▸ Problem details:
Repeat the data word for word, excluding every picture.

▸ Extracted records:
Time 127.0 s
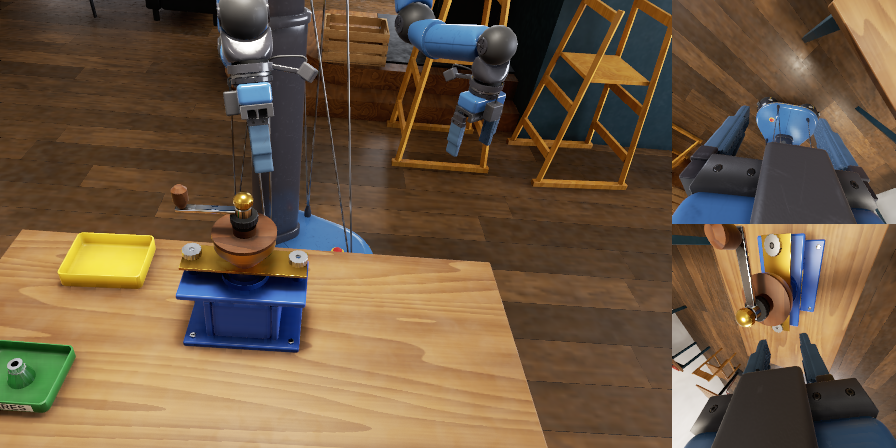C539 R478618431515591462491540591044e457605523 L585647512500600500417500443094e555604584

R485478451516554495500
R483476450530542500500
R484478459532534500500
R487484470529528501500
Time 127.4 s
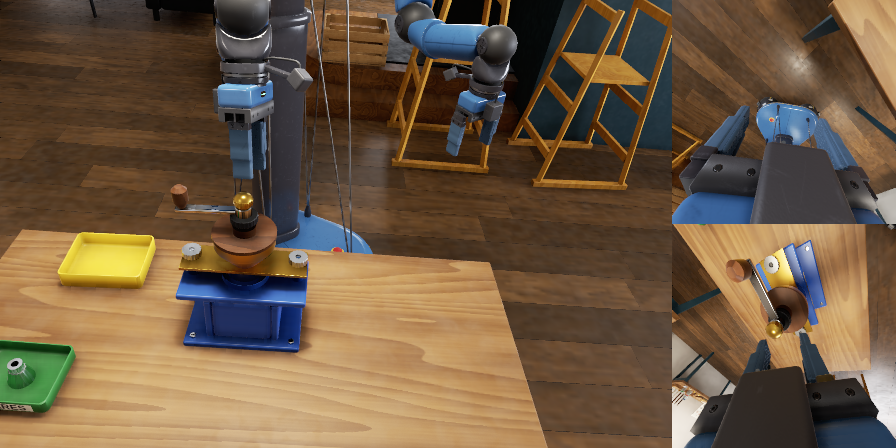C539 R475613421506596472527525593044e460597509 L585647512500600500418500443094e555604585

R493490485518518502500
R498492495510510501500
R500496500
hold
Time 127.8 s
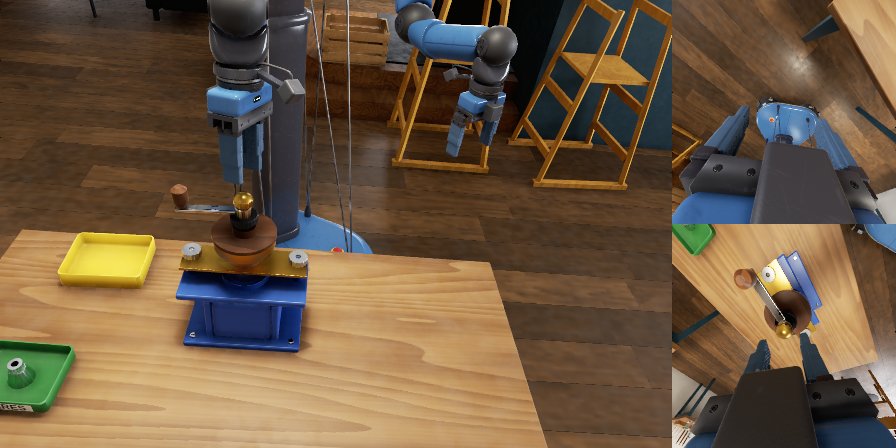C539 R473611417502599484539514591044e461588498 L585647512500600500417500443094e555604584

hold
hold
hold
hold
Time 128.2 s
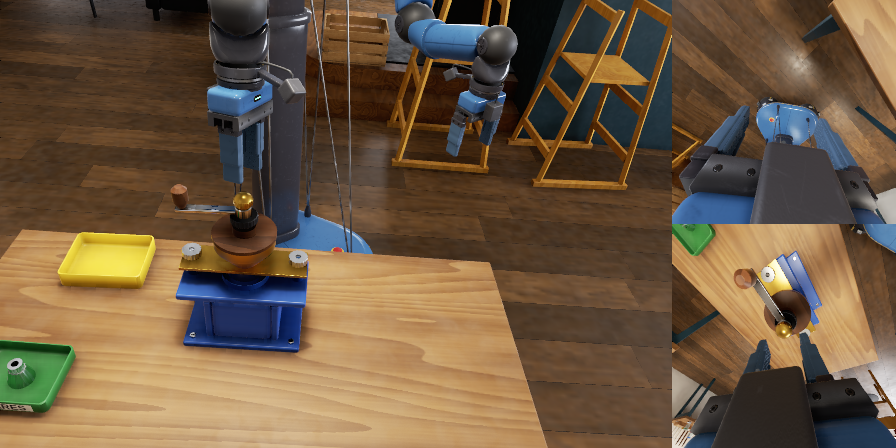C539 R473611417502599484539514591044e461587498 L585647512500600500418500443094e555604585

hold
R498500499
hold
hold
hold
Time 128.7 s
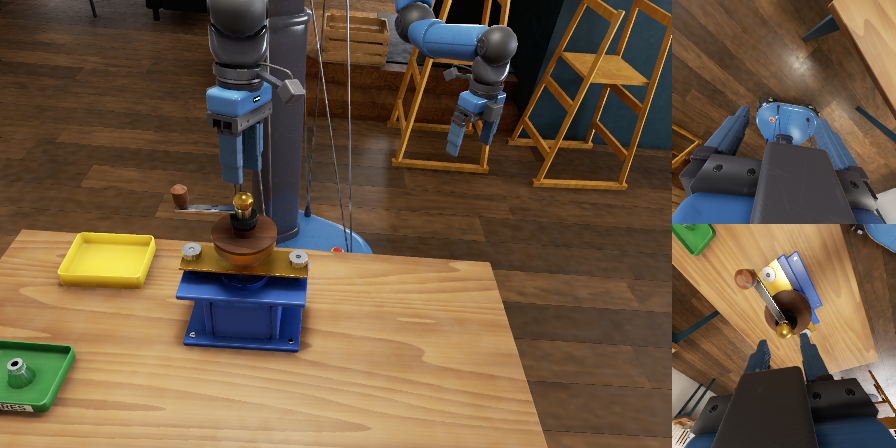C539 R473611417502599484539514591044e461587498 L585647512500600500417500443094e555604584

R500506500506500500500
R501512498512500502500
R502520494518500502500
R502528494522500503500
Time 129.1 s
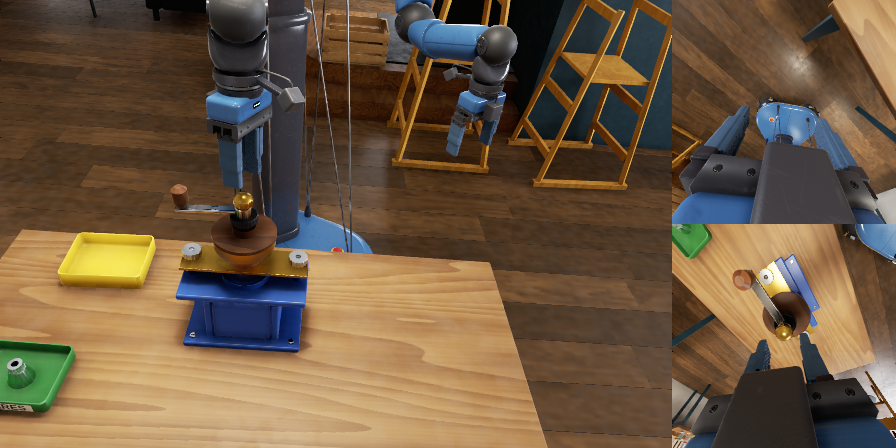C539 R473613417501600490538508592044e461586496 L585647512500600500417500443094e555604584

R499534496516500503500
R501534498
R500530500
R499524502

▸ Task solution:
Time 127.0 s
C539 R478618431515591462491540591044e457605523 L585647512500600500417500443094e555604584

R485478451516554495500
R483476450530542500500
R484478459532534500500
R487484470529528501500
Time 127.4 s
C539 R475613421506596472527525593044e460597509 L585647512500600500418500443094e555604585

R493490485518518502500
R498492495510510501500
R500496500
hold
Time 127.8 s
C539 R473611417502599484539514591044e461588498 L585647512500600500417500443094e555604584

hold
hold
hold
hold
Time 128.2 s
C539 R473611417502599484539514591044e461587498 L585647512500600500418500443094e555604585

hold
R498500499
hold
hold
hold
Time 128.7 s
C539 R473611417502599484539514591044e461587498 L585647512500600500417500443094e555604584

R500506500506500500500
R501512498512500502500
R502520494518500502500
R502528494522500503500
Time 129.1 s
C539 R473613417501600490538508592044e461586496 L585647512500600500417500443094e555604584

R499534496516500503500
R501534498
R500530500
R499524502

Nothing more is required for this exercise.